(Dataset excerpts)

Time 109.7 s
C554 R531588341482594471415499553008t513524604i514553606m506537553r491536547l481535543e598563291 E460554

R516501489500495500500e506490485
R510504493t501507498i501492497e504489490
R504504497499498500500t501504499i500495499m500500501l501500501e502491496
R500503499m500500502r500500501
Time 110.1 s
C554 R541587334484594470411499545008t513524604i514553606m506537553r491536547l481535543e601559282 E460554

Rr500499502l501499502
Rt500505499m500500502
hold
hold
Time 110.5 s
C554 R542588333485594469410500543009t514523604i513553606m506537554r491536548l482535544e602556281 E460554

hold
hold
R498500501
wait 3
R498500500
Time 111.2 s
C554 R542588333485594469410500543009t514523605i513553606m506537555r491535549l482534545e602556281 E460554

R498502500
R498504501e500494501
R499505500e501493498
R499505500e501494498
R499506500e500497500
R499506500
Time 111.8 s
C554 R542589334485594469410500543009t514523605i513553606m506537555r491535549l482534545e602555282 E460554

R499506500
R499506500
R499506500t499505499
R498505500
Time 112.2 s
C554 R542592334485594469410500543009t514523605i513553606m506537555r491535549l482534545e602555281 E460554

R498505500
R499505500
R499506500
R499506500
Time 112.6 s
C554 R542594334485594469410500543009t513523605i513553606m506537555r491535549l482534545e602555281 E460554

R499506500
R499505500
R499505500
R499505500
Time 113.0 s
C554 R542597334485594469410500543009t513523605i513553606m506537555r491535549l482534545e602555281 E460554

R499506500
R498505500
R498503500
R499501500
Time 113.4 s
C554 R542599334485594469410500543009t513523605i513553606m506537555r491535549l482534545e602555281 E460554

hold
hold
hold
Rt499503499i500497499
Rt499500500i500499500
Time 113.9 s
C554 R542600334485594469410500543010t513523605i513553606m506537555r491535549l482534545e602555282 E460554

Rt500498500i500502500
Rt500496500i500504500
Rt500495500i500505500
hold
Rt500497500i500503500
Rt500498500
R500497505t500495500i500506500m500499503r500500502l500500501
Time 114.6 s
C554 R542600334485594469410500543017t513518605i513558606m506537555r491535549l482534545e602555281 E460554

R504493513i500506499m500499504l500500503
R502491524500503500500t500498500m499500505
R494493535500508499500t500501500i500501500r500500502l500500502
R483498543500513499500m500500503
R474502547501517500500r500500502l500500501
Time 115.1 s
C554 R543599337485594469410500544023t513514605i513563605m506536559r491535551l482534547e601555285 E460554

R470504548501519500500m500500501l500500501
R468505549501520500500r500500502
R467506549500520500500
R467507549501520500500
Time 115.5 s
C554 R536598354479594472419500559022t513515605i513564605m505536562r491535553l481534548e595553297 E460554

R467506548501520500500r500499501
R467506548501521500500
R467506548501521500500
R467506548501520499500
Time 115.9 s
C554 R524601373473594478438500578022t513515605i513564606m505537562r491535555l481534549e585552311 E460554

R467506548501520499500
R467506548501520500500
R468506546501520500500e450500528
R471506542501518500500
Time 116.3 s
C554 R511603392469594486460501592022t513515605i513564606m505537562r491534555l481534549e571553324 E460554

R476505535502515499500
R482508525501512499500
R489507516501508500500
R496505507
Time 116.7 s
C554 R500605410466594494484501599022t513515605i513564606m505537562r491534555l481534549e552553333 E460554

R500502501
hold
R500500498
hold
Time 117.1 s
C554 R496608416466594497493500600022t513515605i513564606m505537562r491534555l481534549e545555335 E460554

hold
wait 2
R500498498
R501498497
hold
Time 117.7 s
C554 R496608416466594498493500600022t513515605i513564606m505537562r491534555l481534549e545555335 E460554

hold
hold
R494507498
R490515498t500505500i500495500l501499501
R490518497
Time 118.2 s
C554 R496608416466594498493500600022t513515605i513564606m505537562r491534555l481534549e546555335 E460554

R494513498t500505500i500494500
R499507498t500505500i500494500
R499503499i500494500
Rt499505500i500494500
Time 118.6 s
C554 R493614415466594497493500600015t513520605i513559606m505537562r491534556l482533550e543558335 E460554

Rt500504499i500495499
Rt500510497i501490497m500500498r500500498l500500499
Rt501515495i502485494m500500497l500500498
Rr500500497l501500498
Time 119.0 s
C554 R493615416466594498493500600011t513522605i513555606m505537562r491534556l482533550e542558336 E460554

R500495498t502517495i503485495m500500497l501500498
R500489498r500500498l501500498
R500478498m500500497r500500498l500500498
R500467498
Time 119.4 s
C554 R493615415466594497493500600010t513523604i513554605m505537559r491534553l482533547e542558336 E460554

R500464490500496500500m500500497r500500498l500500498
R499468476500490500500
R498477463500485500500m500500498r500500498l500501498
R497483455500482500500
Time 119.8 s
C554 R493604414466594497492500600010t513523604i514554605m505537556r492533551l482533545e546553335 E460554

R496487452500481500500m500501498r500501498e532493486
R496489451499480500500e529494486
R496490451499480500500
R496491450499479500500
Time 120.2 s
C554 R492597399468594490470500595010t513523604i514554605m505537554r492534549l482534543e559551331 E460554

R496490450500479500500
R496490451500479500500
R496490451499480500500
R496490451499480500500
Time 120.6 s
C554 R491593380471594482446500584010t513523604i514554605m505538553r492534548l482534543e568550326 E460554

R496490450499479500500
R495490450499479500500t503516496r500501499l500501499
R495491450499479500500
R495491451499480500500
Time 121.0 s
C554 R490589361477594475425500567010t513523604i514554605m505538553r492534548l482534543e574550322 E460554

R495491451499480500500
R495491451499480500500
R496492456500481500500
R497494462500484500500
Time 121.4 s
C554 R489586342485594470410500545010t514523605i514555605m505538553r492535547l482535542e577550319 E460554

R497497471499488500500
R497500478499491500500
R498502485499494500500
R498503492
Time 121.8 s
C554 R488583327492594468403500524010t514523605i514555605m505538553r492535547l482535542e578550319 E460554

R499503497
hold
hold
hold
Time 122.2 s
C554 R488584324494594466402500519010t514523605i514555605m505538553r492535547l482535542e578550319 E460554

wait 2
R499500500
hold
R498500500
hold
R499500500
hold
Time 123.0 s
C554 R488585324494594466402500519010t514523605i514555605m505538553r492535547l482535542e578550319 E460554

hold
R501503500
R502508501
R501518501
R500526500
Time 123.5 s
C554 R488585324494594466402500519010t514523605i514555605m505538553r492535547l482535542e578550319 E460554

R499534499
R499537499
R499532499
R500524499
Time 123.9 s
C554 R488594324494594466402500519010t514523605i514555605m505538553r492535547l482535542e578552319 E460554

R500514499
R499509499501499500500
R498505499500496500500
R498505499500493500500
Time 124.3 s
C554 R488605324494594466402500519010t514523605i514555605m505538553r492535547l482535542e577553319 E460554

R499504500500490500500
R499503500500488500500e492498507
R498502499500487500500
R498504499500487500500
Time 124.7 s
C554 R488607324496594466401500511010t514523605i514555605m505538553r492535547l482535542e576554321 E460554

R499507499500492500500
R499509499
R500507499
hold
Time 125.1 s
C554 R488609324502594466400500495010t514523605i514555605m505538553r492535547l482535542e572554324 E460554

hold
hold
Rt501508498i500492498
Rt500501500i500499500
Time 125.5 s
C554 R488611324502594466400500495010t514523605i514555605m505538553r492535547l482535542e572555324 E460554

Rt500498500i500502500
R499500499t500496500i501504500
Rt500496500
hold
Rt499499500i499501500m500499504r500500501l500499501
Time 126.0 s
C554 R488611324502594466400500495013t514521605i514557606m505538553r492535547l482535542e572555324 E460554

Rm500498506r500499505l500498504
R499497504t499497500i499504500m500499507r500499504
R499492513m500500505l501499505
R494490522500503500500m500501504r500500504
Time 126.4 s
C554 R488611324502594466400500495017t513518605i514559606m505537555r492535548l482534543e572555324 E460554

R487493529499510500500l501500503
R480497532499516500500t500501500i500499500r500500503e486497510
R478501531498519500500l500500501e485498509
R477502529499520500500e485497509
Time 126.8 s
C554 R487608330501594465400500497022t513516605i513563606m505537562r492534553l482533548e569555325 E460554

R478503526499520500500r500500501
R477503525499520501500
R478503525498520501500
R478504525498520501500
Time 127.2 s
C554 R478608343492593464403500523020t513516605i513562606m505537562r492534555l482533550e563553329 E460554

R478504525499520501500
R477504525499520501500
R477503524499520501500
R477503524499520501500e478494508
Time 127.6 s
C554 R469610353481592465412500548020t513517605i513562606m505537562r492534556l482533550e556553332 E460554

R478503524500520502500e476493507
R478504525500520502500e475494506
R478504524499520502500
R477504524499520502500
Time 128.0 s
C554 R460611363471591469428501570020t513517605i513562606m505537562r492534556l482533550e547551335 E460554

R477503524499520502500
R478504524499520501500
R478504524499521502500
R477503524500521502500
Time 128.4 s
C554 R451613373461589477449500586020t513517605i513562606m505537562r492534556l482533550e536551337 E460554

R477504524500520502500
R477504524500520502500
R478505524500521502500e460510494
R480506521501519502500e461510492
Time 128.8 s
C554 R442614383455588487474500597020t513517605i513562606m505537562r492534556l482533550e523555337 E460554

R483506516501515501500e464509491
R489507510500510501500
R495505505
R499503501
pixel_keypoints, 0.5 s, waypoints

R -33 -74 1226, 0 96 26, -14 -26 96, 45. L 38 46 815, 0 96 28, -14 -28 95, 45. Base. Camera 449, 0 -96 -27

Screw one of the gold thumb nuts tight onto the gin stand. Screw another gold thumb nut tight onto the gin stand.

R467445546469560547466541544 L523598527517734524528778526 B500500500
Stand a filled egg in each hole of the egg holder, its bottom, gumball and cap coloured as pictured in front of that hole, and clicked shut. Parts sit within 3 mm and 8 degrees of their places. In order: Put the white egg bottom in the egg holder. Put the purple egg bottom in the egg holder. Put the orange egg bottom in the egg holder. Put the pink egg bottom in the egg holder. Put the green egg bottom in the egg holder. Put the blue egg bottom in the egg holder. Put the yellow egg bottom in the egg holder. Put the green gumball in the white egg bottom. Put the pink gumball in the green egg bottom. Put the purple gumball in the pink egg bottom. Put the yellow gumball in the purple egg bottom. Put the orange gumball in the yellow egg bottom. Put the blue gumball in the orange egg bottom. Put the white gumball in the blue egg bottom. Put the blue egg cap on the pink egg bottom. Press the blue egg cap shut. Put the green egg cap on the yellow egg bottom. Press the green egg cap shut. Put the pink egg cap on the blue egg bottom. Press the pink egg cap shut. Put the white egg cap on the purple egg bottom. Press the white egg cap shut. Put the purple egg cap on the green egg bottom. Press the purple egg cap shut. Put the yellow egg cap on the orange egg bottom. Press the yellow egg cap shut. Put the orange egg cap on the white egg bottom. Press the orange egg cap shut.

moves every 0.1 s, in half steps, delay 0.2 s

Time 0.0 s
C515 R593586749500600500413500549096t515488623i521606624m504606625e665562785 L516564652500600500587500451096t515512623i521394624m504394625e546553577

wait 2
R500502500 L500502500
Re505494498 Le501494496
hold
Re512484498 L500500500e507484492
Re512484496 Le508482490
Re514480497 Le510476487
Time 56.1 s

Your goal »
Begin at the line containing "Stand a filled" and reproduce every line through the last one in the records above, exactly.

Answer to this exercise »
Stand a filled egg in each hole of the egg holder, its bottom, gumball and cap coloured as pictured in front of that hole, and clicked shut. Parts sit within 3 mm and 8 degrees of their places. In order: Put the white egg bottom in the egg holder. Put the purple egg bottom in the egg holder. Put the orange egg bottom in the egg holder. Put the pink egg bottom in the egg holder. Put the green egg bottom in the egg holder. Put the blue egg bottom in the egg holder. Put the yellow egg bottom in the egg holder. Put the green gumball in the white egg bottom. Put the pink gumball in the green egg bottom. Put the purple gumball in the pink egg bottom. Put the yellow gumball in the purple egg bottom. Put the orange gumball in the yellow egg bottom. Put the blue gumball in the orange egg bottom. Put the white gumball in the blue egg bottom. Put the blue egg cap on the pink egg bottom. Press the blue egg cap shut. Put the green egg cap on the yellow egg bottom. Press the green egg cap shut. Put the pink egg cap on the blue egg bottom. Press the pink egg cap shut. Put the white egg cap on the purple egg bottom. Press the white egg cap shut. Put the purple egg cap on the green egg bottom. Press the purple egg cap shut. Put the yellow egg cap on the orange egg bottom. Press the yellow egg cap shut. Put the orange egg cap on the white egg bottom. Press the orange egg cap shut.

moves every 0.1 s, in half steps, delay 0.2 s

Time 0.0 s
C515 R593586749500600500413500549096t515488623i521606624m504606625e665562785 L516564652500600500587500451096t515512623i521394624m504394625e546553577

wait 2
R500502500 L500502500
Re505494498 Le501494496
hold
Re512484498 L500500500e507484492
Re512484496 Le508482490
Re514480497 Le510476487
Time 56.1 s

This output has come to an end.